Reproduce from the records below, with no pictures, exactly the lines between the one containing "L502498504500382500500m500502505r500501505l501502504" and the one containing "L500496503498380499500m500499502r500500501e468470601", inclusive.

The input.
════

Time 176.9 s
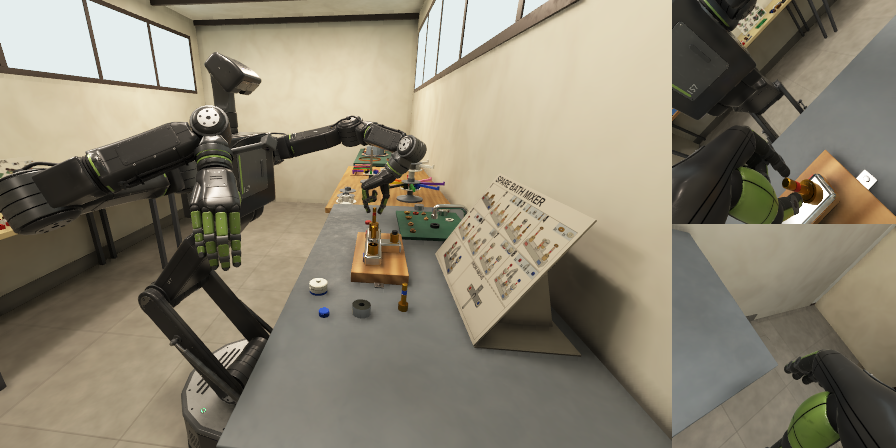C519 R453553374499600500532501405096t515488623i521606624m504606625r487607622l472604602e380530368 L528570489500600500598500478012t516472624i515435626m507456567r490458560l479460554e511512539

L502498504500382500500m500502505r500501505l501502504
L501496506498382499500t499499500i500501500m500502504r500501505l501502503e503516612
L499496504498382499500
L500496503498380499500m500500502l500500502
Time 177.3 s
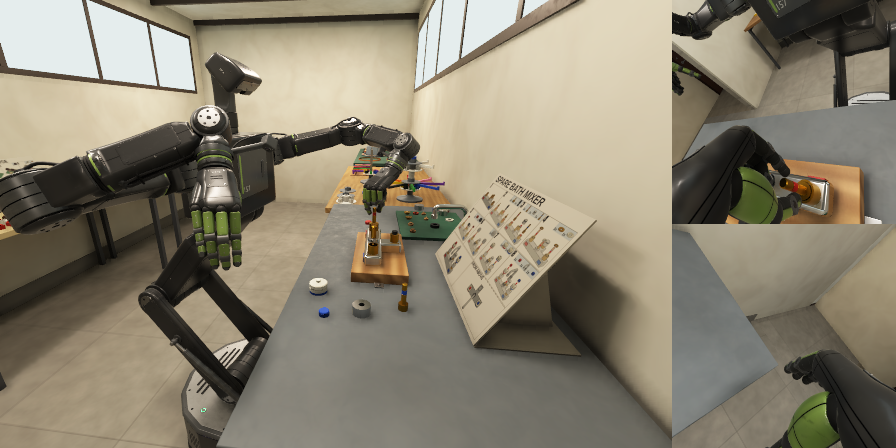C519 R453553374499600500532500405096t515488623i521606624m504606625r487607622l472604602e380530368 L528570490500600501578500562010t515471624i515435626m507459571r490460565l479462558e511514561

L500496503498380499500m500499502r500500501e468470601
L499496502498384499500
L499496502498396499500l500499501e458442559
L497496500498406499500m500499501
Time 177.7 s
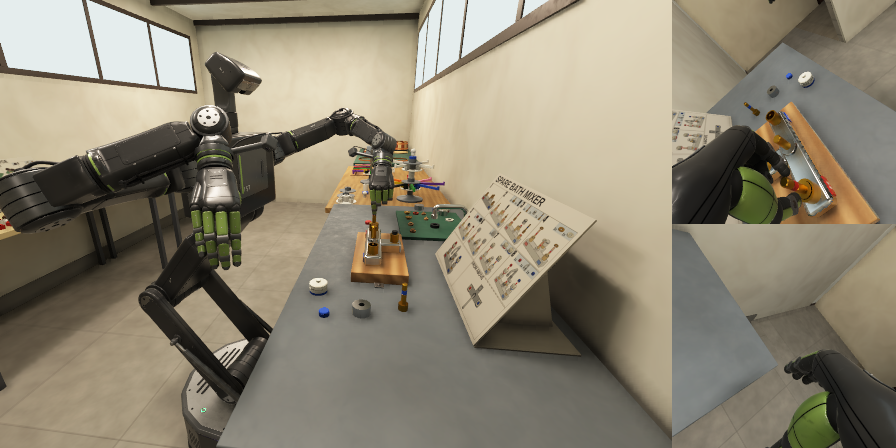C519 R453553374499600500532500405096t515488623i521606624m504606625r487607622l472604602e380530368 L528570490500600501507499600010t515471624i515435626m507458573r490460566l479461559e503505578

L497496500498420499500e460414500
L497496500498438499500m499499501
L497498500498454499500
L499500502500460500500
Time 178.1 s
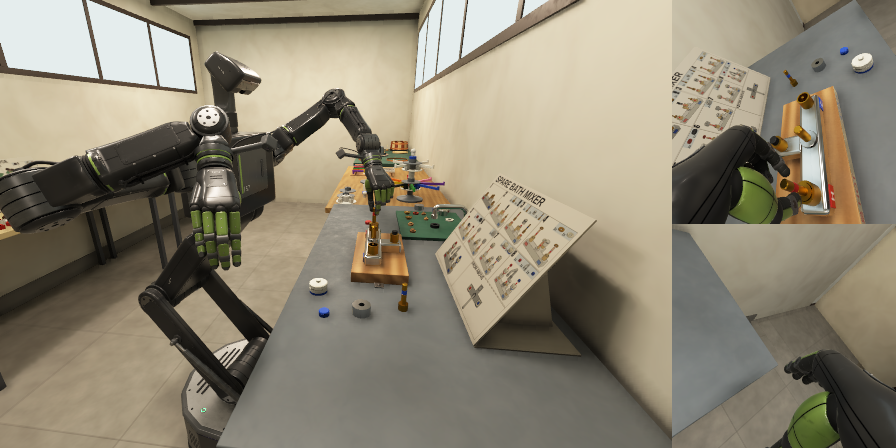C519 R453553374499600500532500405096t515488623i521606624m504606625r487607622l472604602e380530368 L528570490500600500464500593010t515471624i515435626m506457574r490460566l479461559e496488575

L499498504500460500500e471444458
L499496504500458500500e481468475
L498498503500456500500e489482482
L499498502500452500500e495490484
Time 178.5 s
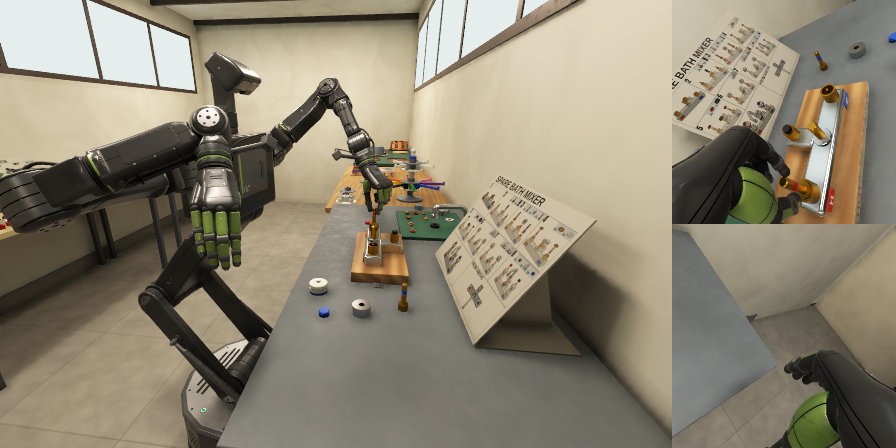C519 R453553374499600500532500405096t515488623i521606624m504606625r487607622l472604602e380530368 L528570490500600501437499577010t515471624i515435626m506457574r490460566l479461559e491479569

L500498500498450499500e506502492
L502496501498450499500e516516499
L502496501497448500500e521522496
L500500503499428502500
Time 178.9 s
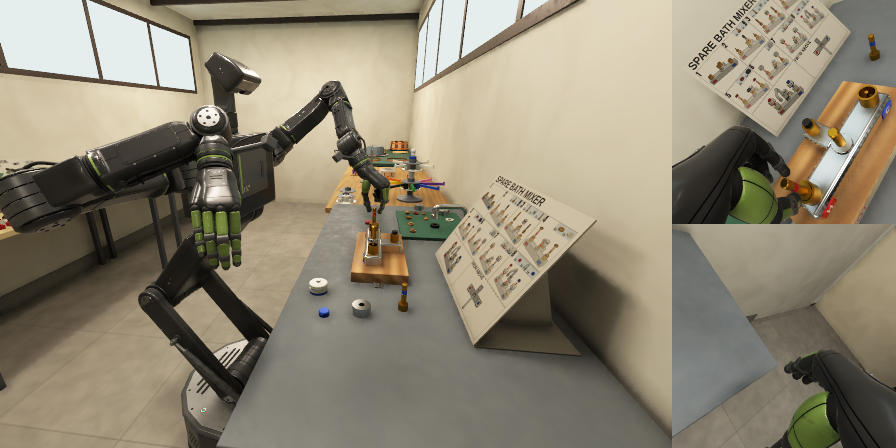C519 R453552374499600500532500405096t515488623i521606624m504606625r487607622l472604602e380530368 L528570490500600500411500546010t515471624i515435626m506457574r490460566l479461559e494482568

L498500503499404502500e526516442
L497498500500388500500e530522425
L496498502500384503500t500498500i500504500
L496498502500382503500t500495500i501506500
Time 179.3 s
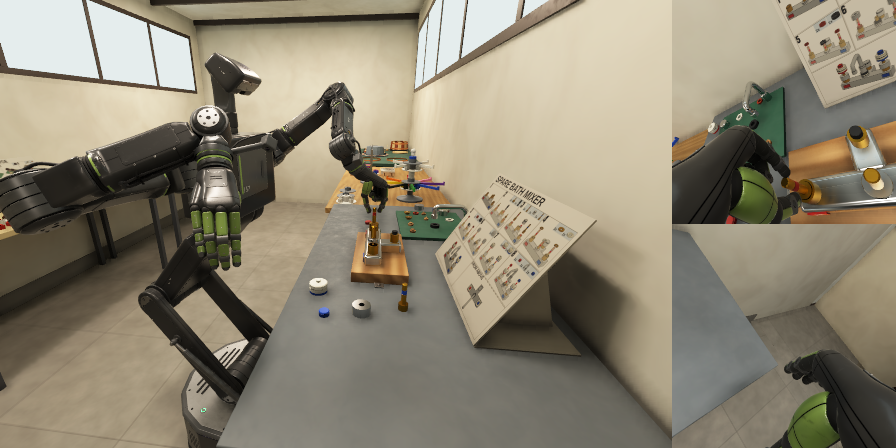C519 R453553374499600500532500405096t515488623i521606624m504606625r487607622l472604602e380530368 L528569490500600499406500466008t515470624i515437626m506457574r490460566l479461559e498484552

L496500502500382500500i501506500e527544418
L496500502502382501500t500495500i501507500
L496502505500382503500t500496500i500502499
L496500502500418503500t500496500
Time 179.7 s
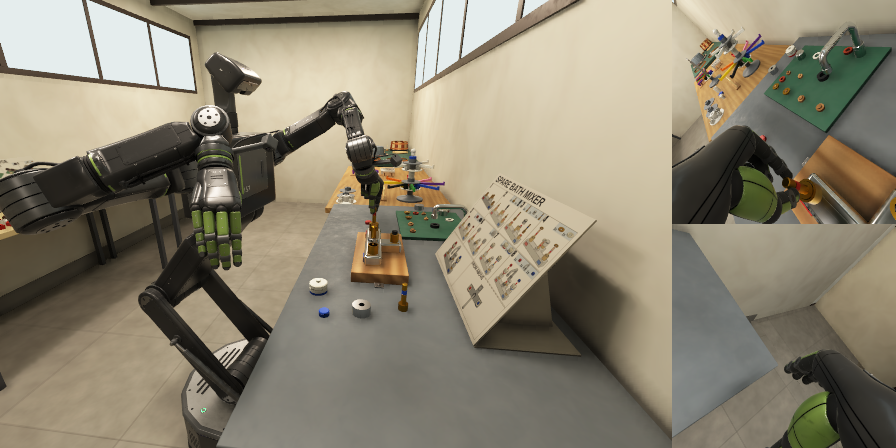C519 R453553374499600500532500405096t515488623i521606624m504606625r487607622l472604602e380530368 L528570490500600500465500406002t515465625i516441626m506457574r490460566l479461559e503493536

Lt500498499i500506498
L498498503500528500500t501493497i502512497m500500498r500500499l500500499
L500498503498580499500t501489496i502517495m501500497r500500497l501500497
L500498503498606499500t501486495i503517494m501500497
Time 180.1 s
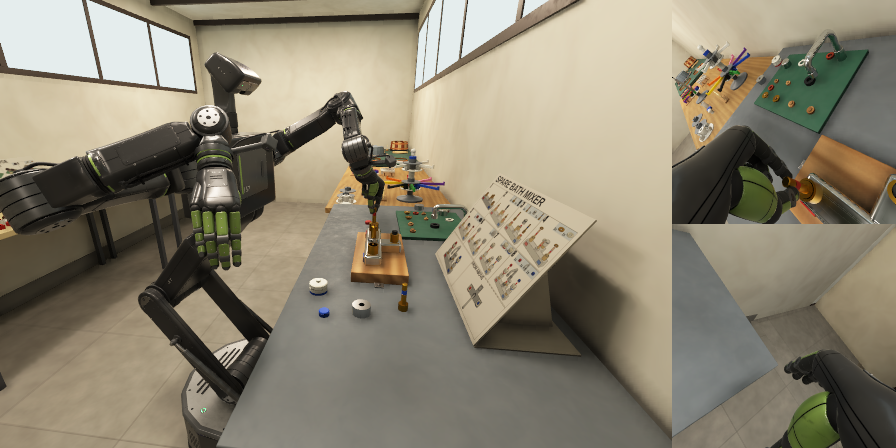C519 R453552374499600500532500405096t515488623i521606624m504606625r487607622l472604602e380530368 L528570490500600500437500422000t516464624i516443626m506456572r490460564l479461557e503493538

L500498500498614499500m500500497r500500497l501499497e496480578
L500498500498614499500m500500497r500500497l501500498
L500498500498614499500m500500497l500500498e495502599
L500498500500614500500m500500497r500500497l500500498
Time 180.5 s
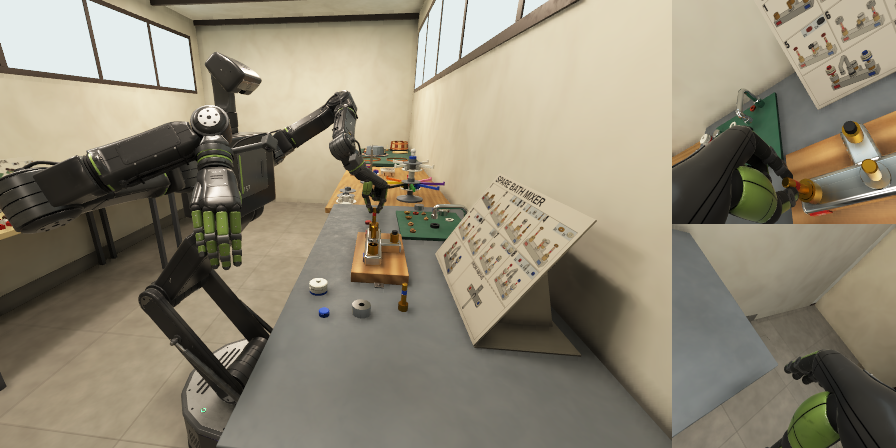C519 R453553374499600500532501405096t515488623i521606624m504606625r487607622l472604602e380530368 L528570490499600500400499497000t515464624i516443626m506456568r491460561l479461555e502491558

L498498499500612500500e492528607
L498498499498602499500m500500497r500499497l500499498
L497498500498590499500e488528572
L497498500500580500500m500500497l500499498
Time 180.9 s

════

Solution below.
L502498504500382500500m500502505r500501505l501502504
L501496506498382499500t499499500i500501500m500502504r500501505l501502503e503516612
L499496504498382499500
L500496503498380499500m500500502l500500502
Time 177.3 s
C519 R453553374499600500532500405096t515488623i521606624m504606625r487607622l472604602e380530368 L528570490500600501578500562010t515471624i515435626m507459571r490460565l479462558e511514561

L500496503498380499500m500499502r500500501e468470601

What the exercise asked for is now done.